The snowfall caught up to him anyway.
Snow wasn't supposed to be hard and hurt this much. If Red wanted to go down with this hunk of rock, so be it, and Green had given up on trying to figure out why.
Giving up was apparently on his record now, too. A pile of what was essentially fluttery ice crystals had no excuse to be this heavy on his back, and no amount of squirming or cursing budged it.
Green ceased his movements with a slow sigh. He thought he remembered the Plateau's guards talking about the chances of survival after being buried like this - ten minutes? An hour? No, he'd freeze by then. Extra precautions like ropes or beacons seemed silly when Red managed perfectly fine without either out here. Green listened, honestly, or at least more than he did as a kid. Obviously he was going through close-to-death reflections, thinking on how he hadn't grown up as much as he tried to convince himself.
Thankfully a powerful electric bolt zapped him out of any more sappy self analysis and melted his snowy cavern away.
"Pika pi!"
After his torturous scream echoed throughout the mountain range, Green then reflected if death by avalanche would have been the better option.
It was no secret that he and the rat never got past a level more tolerable than mortal enemies. Surely the creature wasn't even a Pikachu, and was actually some mutant experiment in disguise with the sole purpose to make Green's life miserable. It explained a lot.

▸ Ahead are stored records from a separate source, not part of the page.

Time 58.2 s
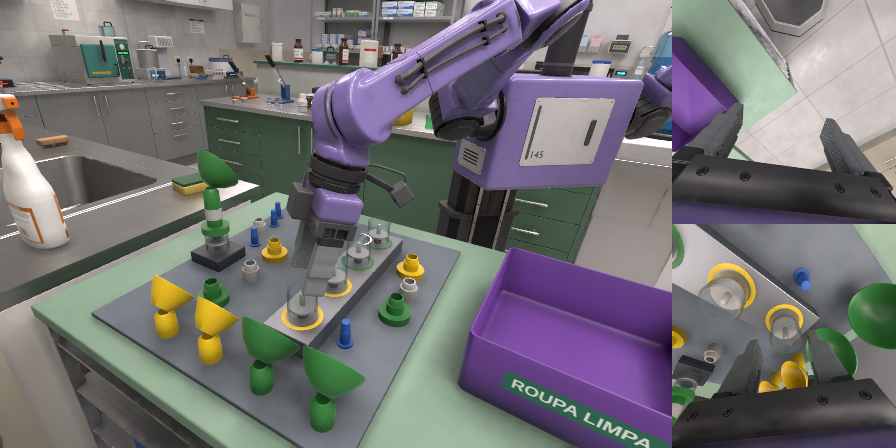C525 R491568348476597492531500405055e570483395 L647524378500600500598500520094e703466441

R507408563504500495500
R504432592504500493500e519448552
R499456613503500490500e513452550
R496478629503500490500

The only upside to being electrocuted was that the snow had fried up in Green's hair and clothes, and prompted a rush of heat in his body by a shocked heartbeat and unadulterated rage for his woeful situation. His pack was gone, likely buried somewhere down the slope, and his pokeball belt had slipped off entirely (loosely fitted, which was stupid for dangerous mountain climbing but highly fashionable in Viridian right now, and Green always aimed to be a trendsetter). A Pikachu and the clothes on his back were all he had to make it back up to the peak, where Red was or was not waiting, likely without a scratch on his body.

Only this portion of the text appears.